Objects with implemented return of screen coordinates have two pivot points. The screen coordinates are calculated for all object pivot points and central point.
The remaining objects having no such functionality yet are simply divided into their groups (some objects are gathered into groups by types rather than by the number of pivot points, I will implement them later).
Now we need to make sure that all GUI controls on the chart always stay above any of the graphical objects that are newly added to the chart. Moreover, we need to make so that GUI elements are lined up in the same sequence, in which they were before a graphical object was added to the chart.
In order to bring a graphical object to the foreground, we need to hide it and re-display it sequentially. This is done by resetting and then installing the graphical object visibility flag. To hide the object, we need to use the ObjectSetInteger() function to set the OBJ_NO_PERIODS flag for the OBJPROP_TIMEFRAMES property. The OBJ_ALL_PERIODS flag is used to display the object. If we do this for all GUI objects in the order, in which they are located in the graphical element collection list, we will lose the sequence of their location on the chart. In other words, the objects will be arranged so that the very first in the list will be the lowest on the chart, and the last one will be the highest. But these objects could be located in a completely different sequence, which will be changed when redrawing. Here we turn to the new property we added today — ZOrder. We need to sort the list of graphical objects in ascending order of the ZOrder property. Then the objects will be redrawn in the correct sequence.

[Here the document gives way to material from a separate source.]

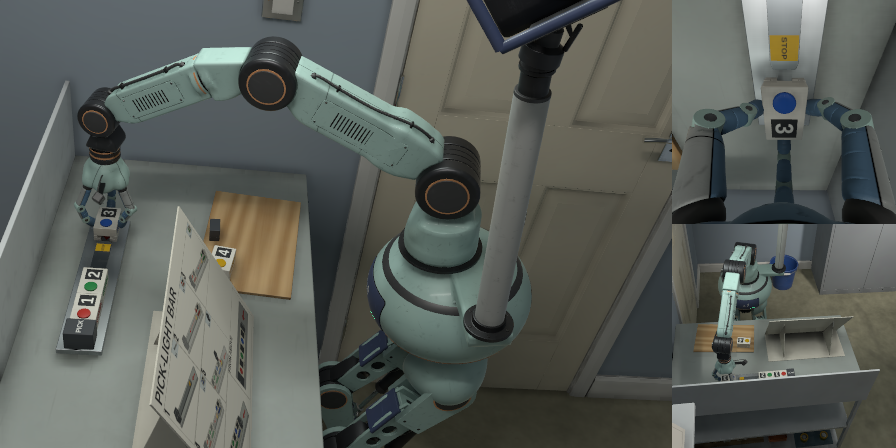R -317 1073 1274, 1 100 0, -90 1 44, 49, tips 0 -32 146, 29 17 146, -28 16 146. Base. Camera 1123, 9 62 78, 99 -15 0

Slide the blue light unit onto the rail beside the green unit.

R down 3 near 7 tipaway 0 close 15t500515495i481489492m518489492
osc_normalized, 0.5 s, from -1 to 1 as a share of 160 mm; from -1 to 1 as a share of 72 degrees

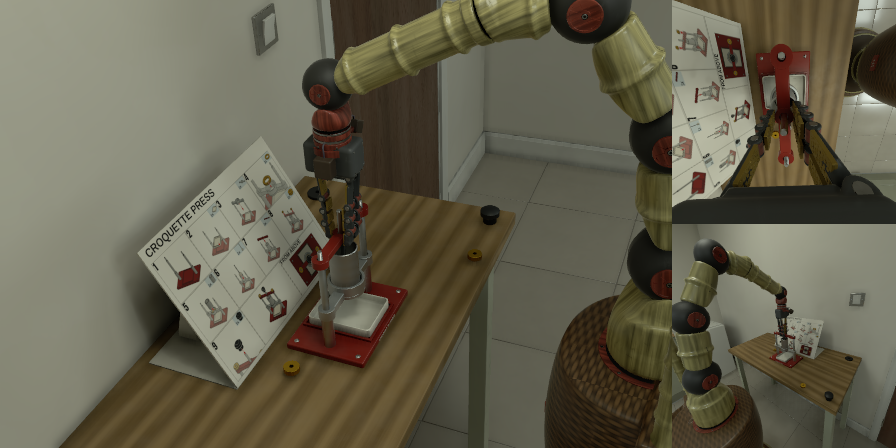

Open the file of the collection class of graphical elements \MQL5\Include\DoEasy\Collections\GraphElementsCollection.mqh and make all the necessary improvements in it.
Declare three new methods in the private section of the class:
//--- Event handler void OnChartEvent(const int id, const long &lparam, const double &dparam, const string &sparam); private: //--- Move all objects on canvas to the foreground void BringToTopAllCanvElm(void); //--- (1) Return the maximum ZOrder of all CCanvas elements, //--- (2) Set ZOrde to the specified element and adjust it in all the remaining elements long GetZOrderMax(void); bool SetZOrderMAX(CGCnvElement *obj); //--- Handle the removal of extended graphical objects void DeleteExtendedObj(CGStdGraphObj *obj);
Let's write their implementation outside the class body.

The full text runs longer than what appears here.